If you are feeling adventurous you could try this

 

[math] \Delta y \approx f'(x) \Delta x [/math]

 

Where

 

[math] y = f(x) = \sqrt x [/math]

 

then

 

[math] \Delta y = \sqrt {x + \Delta x } - \sqrt x = \sqrt {x + \Delta x} - y [/math]

 

so

 

[math] y + \Delta y = \sqrt { x + \Delta x } [/math]

 

now

 

[math] \Delta y \approx f'(x) \Delta x = \frac {1} {2} x ^ { - \frac {1} {2} } \Delta x = \frac {1} { 2 \sqrt x } \Delta x [/math]

 

let x = 25 because this is the nearest square root that is easily achieved mentally and [math] \Delta x = 2 [/math] because 25 + 2 = 27

 

then

 

[math] \Delta y \approx f'(x) \Delta x = \frac {1} {2 \sqrt {25} } * 2 = \frac {1} { \sqrt {25} } = \frac {1} {5} = .2 [/math]

 

thus

 

[math] \sqrt {27} = \sqrt { x + \Delta x } = y + \Delta y = \sqrt {25} + .2 = 5 + .2 = 5.2 [/math]

 

These are approximations CM..........

 

I just added this 'cause I thought it was cool when I learned it.........Calculus Bittinger!

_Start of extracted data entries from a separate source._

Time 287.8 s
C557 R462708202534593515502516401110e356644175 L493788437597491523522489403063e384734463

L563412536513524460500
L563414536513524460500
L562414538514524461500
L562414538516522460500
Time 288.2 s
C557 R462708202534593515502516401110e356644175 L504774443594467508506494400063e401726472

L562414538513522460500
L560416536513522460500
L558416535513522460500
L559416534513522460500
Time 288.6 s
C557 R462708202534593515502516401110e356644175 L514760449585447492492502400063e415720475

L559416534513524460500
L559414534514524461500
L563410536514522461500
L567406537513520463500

Edited July 9, 200916 yr by buttacup

Nice...

 

just a question, how did you get [math]\Delta y = \sqrt {x + \Delta x } - \sqrt x[/math]?

where

 

[math] y = \sqrt x [/math]

 

because this is the question

 

so....

 

[math] y_2 = \sqrt {x + \Delta x } [/math]

 

and

 

[math] y_1 = \sqrt x [/math]

 

then

 

[math] y_2 - y_1 = \sqrt {x + \Delta x } - \sqrt x [/math]

 

and

 

[math] \Delta y = \sqrt {x + \Delta x } - \sqrt x [/math]

 

I do believe this may be a way used by calculators starting by finding the first closest squaring of a prime and then going through a couple iterations of this to find a good approximation.......

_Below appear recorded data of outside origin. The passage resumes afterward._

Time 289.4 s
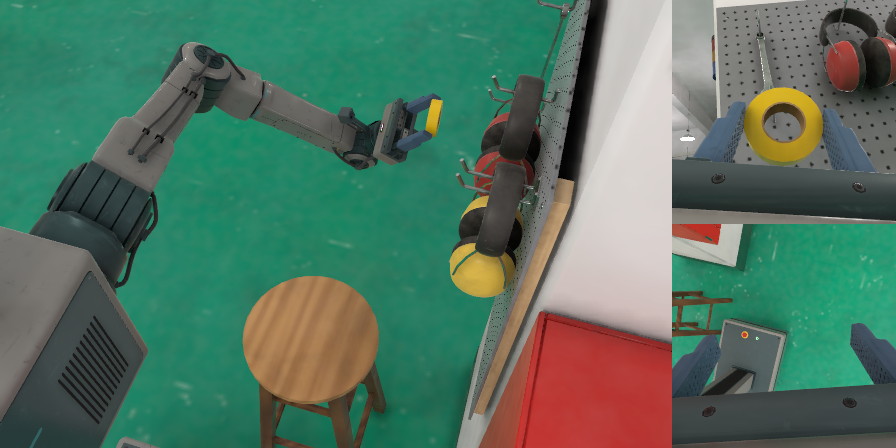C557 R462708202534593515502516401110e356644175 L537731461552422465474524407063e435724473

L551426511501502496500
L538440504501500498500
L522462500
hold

Thanks, didn't think of it that way

I remembered it was something like this:

Find the prime factors of a number, then group all 2's numbers, for example, to find the sq root of 144, its prime factors are 2, 2, 2, 2, 3, and 3. Then, for every two same numbers, that is equivalent to one of that number. For example, there are two 2, then, that number is equivalent to 2 only. 2, 2, 2, 2, 3, and 3 are equivalent to 2, 2, and 3. Then multiply those numbers. (2x2x3=12 12x12=144 Didn't know I would still remember it.)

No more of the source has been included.